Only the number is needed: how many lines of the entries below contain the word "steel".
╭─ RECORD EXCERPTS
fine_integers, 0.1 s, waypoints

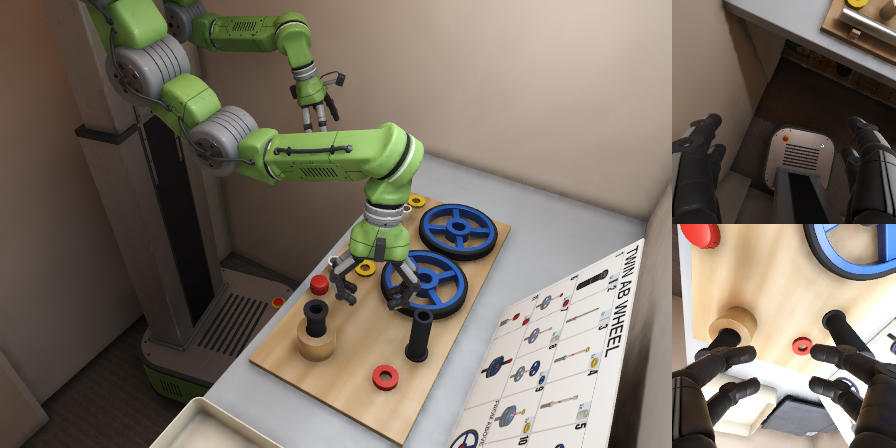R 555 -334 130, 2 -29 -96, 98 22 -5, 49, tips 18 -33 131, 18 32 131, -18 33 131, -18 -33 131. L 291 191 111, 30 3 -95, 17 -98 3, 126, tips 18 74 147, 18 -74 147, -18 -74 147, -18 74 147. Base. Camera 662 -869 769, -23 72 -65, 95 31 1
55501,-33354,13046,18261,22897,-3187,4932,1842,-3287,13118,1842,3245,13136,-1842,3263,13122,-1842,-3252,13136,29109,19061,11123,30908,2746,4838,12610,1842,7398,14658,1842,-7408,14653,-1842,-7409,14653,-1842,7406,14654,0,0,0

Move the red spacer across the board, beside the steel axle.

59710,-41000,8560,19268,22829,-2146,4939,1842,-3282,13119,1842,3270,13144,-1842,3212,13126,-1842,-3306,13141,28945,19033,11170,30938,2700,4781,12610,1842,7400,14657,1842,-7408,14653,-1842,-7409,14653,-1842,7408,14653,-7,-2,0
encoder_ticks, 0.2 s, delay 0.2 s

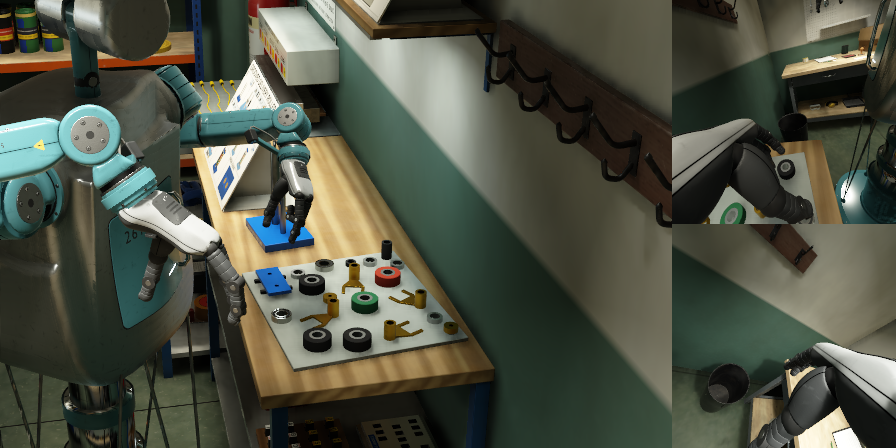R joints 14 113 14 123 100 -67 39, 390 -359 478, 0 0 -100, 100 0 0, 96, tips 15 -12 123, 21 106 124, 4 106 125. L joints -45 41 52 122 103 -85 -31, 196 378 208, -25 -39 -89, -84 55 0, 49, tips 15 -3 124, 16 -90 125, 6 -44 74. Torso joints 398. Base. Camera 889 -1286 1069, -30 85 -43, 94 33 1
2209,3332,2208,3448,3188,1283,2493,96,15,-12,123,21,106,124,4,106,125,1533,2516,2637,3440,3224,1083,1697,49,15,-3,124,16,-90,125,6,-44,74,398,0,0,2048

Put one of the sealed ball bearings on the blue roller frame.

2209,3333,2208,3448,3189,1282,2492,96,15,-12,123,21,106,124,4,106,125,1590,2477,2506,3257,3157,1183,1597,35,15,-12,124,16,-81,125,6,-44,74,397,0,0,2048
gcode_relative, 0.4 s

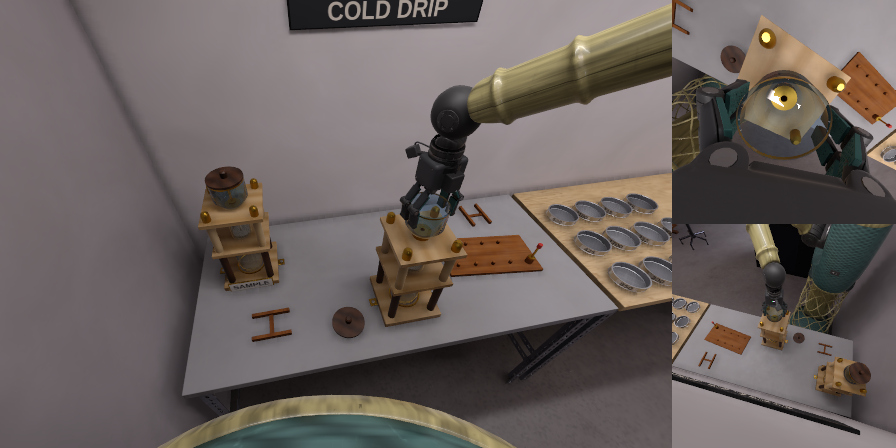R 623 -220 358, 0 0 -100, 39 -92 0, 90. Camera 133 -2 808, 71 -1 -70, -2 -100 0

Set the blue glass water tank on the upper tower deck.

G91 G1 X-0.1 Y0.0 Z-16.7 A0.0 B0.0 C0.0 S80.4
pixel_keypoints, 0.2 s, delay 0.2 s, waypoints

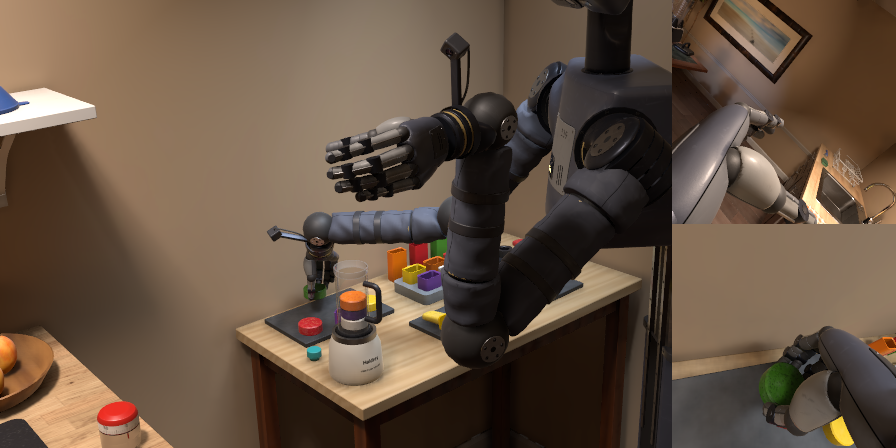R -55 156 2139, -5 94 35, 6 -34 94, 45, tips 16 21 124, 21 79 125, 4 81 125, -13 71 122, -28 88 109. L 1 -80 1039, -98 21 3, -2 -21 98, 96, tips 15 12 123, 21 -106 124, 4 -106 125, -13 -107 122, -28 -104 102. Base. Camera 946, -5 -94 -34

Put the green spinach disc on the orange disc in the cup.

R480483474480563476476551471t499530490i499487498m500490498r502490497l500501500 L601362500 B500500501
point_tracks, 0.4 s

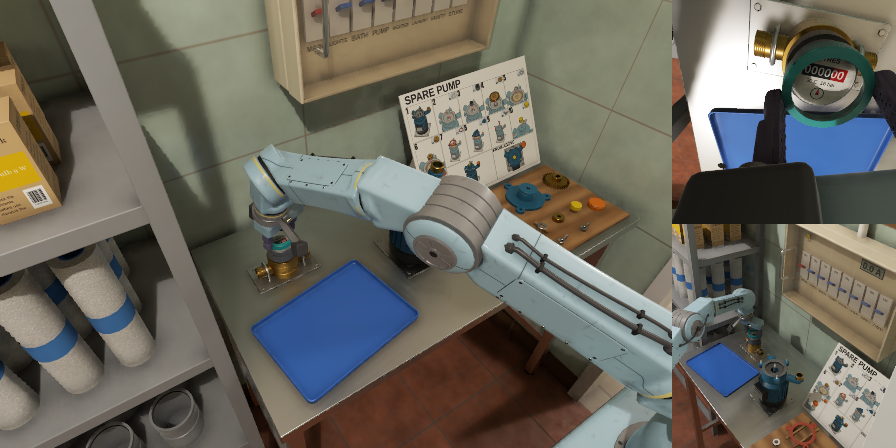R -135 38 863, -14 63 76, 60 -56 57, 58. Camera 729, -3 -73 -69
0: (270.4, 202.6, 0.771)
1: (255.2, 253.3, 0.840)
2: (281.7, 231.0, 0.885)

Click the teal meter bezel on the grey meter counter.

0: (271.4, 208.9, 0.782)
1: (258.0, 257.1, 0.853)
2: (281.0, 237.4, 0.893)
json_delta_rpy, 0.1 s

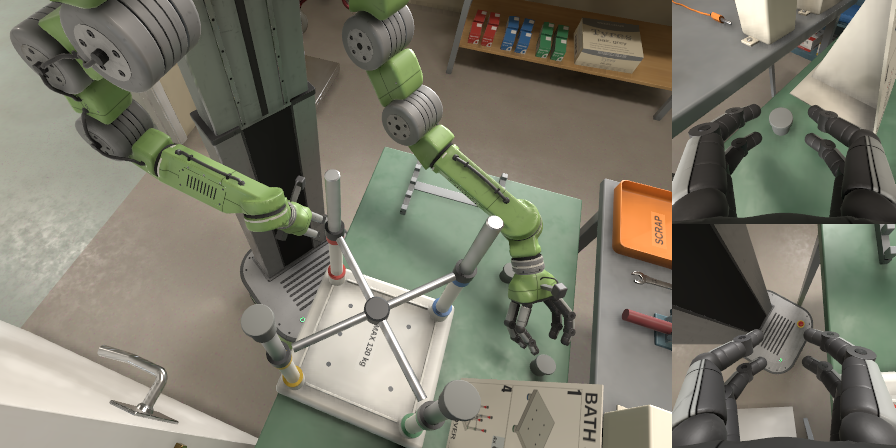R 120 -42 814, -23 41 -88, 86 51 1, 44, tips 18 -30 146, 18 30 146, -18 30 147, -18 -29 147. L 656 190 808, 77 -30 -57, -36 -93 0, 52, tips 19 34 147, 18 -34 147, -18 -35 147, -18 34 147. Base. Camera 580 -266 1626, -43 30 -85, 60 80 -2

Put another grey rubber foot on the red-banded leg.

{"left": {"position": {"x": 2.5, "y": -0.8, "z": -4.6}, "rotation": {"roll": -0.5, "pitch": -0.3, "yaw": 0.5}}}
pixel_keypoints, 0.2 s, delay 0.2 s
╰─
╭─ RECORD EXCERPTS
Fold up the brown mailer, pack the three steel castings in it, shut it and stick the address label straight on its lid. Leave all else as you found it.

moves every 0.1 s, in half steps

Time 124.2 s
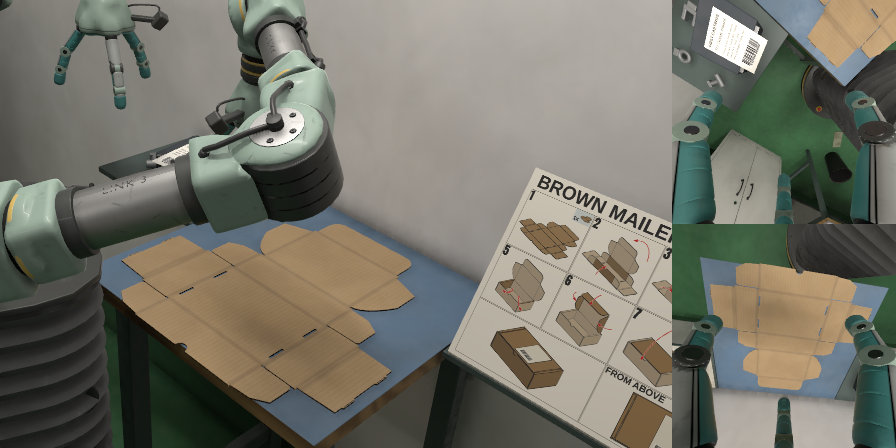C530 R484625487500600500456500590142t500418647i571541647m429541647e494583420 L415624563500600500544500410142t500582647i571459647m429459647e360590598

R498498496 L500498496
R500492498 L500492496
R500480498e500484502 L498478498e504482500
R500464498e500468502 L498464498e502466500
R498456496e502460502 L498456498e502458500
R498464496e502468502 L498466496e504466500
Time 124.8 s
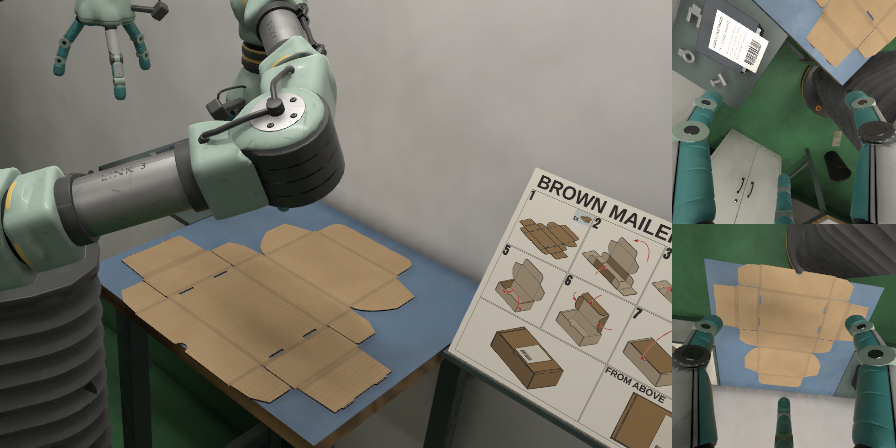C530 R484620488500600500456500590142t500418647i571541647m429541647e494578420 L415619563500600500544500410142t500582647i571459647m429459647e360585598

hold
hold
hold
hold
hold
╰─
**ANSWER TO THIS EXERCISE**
2